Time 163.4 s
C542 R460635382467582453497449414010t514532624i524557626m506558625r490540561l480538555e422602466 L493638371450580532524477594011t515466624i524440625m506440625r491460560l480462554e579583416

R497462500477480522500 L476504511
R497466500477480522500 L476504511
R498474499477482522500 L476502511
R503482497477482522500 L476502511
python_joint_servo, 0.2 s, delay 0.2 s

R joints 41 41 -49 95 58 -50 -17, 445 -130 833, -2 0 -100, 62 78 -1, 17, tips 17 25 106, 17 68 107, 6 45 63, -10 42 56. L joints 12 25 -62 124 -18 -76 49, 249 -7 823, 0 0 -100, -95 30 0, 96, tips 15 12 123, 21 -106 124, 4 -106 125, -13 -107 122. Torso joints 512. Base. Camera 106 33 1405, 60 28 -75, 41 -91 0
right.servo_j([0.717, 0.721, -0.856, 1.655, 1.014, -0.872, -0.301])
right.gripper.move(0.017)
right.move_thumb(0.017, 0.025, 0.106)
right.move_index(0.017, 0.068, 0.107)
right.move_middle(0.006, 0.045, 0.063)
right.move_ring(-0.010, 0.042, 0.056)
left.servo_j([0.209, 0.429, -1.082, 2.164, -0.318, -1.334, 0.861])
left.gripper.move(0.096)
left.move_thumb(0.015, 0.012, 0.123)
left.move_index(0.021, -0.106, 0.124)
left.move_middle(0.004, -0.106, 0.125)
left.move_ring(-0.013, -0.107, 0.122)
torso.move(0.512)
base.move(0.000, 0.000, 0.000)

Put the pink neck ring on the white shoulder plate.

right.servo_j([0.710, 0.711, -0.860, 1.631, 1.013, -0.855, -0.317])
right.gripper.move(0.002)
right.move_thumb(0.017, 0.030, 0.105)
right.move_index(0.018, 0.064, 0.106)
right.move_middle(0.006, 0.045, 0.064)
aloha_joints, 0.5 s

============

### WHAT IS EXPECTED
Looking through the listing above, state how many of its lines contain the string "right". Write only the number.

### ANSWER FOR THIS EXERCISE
11